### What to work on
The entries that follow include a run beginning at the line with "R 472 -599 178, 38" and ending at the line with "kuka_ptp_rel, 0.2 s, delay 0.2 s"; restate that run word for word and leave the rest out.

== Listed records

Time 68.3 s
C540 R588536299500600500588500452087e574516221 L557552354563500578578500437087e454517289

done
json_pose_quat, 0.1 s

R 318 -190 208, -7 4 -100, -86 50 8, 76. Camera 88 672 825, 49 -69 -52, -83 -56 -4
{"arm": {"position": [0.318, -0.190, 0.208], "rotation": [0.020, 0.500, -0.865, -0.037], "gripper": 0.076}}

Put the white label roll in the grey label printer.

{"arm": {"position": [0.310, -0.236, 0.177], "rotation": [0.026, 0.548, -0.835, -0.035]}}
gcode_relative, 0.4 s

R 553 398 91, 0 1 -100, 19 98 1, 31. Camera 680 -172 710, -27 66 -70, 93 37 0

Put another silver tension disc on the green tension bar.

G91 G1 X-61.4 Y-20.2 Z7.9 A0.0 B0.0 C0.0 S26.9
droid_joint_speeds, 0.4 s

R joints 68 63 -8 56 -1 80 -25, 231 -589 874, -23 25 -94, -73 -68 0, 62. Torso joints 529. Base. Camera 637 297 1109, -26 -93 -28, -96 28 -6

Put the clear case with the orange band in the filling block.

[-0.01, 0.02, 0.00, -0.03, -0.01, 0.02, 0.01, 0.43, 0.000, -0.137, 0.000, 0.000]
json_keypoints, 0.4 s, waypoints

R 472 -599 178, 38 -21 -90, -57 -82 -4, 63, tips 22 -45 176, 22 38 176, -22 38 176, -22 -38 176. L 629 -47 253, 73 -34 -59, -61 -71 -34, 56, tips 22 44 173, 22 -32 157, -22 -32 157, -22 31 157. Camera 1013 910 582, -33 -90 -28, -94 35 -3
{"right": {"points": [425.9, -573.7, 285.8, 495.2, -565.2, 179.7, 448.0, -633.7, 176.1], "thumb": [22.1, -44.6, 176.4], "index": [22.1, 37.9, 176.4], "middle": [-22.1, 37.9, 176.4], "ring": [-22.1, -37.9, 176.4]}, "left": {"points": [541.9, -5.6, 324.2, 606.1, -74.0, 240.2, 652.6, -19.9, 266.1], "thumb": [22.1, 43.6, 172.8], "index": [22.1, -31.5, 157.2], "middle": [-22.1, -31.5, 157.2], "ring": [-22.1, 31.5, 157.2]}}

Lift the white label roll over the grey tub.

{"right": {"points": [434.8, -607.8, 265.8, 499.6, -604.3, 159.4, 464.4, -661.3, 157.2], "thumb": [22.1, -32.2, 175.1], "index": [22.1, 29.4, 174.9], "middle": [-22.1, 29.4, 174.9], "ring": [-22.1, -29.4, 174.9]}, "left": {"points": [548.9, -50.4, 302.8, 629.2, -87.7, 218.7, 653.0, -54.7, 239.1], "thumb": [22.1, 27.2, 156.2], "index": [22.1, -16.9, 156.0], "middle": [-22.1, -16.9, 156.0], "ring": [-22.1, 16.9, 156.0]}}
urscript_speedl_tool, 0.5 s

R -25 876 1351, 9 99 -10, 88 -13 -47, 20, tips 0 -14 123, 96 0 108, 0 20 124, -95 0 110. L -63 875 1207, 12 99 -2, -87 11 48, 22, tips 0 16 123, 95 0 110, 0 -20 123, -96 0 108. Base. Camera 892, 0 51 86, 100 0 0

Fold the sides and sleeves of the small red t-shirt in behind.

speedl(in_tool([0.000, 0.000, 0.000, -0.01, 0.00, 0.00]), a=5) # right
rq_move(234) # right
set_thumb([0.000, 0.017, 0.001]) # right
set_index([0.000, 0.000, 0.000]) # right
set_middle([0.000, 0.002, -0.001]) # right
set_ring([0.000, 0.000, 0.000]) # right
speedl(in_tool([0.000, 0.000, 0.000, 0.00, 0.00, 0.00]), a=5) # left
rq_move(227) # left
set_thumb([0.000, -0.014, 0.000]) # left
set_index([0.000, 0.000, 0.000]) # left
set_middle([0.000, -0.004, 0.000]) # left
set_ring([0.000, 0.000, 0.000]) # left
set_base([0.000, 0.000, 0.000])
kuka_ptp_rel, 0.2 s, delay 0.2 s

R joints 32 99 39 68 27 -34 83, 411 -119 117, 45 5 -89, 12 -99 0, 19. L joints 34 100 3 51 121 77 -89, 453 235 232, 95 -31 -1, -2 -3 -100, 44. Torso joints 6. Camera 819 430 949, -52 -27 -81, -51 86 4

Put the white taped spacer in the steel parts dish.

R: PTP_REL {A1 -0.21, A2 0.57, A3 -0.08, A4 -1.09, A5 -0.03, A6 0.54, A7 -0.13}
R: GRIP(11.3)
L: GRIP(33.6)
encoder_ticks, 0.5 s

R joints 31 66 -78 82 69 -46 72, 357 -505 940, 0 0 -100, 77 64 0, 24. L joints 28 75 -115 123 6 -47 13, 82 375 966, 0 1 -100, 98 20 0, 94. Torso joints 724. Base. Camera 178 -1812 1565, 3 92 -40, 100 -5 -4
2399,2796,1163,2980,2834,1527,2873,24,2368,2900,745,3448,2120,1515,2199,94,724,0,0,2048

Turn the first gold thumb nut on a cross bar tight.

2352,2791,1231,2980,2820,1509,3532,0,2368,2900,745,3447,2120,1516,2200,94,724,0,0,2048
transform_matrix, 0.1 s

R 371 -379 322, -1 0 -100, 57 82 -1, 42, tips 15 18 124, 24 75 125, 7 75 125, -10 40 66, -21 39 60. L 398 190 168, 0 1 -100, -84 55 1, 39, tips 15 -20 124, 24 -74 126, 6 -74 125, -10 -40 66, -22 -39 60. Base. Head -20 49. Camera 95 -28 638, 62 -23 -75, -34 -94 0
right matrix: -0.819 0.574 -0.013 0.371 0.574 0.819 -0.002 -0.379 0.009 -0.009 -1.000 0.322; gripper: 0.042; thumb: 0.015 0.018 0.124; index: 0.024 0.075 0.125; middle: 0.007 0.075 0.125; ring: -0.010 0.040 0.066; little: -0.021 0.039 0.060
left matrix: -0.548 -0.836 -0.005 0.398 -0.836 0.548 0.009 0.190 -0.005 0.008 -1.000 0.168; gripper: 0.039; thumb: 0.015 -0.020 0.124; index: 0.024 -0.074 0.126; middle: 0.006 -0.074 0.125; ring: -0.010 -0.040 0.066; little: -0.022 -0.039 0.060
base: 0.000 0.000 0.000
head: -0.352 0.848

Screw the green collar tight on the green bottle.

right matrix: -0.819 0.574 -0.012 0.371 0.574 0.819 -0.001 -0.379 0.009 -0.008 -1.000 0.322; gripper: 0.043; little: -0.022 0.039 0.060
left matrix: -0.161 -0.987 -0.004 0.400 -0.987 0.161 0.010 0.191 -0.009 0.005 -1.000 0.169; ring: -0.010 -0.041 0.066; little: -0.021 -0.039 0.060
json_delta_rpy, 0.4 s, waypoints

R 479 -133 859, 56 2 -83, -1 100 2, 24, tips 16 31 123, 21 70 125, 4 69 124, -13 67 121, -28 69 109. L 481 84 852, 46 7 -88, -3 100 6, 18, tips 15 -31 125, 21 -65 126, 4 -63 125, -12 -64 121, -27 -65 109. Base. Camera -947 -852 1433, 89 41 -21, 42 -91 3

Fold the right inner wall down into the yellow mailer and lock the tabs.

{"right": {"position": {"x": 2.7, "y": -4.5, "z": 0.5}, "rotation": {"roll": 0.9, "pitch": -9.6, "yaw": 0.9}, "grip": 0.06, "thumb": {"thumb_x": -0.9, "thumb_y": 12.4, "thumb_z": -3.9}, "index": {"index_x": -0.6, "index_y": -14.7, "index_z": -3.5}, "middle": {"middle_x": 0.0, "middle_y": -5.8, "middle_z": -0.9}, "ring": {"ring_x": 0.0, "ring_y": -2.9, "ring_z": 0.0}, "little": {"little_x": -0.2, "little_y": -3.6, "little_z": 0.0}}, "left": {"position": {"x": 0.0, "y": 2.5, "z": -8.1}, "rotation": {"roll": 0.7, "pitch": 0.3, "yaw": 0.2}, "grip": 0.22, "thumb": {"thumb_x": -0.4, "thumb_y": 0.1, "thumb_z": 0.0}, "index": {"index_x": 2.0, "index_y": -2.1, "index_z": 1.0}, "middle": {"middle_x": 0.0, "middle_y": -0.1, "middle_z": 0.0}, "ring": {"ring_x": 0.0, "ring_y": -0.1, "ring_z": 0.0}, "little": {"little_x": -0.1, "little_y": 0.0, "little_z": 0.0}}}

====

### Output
R 472 -599 178, 38 -21 -90, -57 -82 -4, 63, tips 22 -45 176, 22 38 176, -22 38 176, -22 -38 176. L 629 -47 253, 73 -34 -59, -61 -71 -34, 56, tips 22 44 173, 22 -32 157, -22 -32 157, -22 31 157. Camera 1013 910 582, -33 -90 -28, -94 35 -3
{"right": {"points": [425.9, -573.7, 285.8, 495.2, -565.2, 179.7, 448.0, -633.7, 176.1], "thumb": [22.1, -44.6, 176.4], "index": [22.1, 37.9, 176.4], "middle": [-22.1, 37.9, 176.4], "ring": [-22.1, -37.9, 176.4]}, "left": {"points": [541.9, -5.6, 324.2, 606.1, -74.0, 240.2, 652.6, -19.9, 266.1], "thumb": [22.1, 43.6, 172.8], "index": [22.1, -31.5, 157.2], "middle": [-22.1, -31.5, 157.2], "ring": [-22.1, 31.5, 157.2]}}

Lift the white label roll over the grey tub.

{"right": {"points": [434.8, -607.8, 265.8, 499.6, -604.3, 159.4, 464.4, -661.3, 157.2], "thumb": [22.1, -32.2, 175.1], "index": [22.1, 29.4, 174.9], "middle": [-22.1, 29.4, 174.9], "ring": [-22.1, -29.4, 174.9]}, "left": {"points": [548.9, -50.4, 302.8, 629.2, -87.7, 218.7, 653.0, -54.7, 239.1], "thumb": [22.1, 27.2, 156.2], "index": [22.1, -16.9, 156.0], "middle": [-22.1, -16.9, 156.0], "ring": [-22.1, 16.9, 156.0]}}
urscript_speedl_tool, 0.5 s

R -25 876 1351, 9 99 -10, 88 -13 -47, 20, tips 0 -14 123, 96 0 108, 0 20 124, -95 0 110. L -63 875 1207, 12 99 -2, -87 11 48, 22, tips 0 16 123, 95 0 110, 0 -20 123, -96 0 108. Base. Camera 892, 0 51 86, 100 0 0

Fold the sides and sleeves of the small red t-shirt in behind.

speedl(in_tool([0.000, 0.000, 0.000, -0.01, 0.00, 0.00]), a=5) # right
rq_move(234) # right
set_thumb([0.000, 0.017, 0.001]) # right
set_index([0.000, 0.000, 0.000]) # right
set_middle([0.000, 0.002, -0.001]) # right
set_ring([0.000, 0.000, 0.000]) # right
speedl(in_tool([0.000, 0.000, 0.000, 0.00, 0.00, 0.00]), a=5) # left
rq_move(227) # left
set_thumb([0.000, -0.014, 0.000]) # left
set_index([0.000, 0.000, 0.000]) # left
set_middle([0.000, -0.004, 0.000]) # left
set_ring([0.000, 0.000, 0.000]) # left
set_base([0.000, 0.000, 0.000])
kuka_ptp_rel, 0.2 s, delay 0.2 s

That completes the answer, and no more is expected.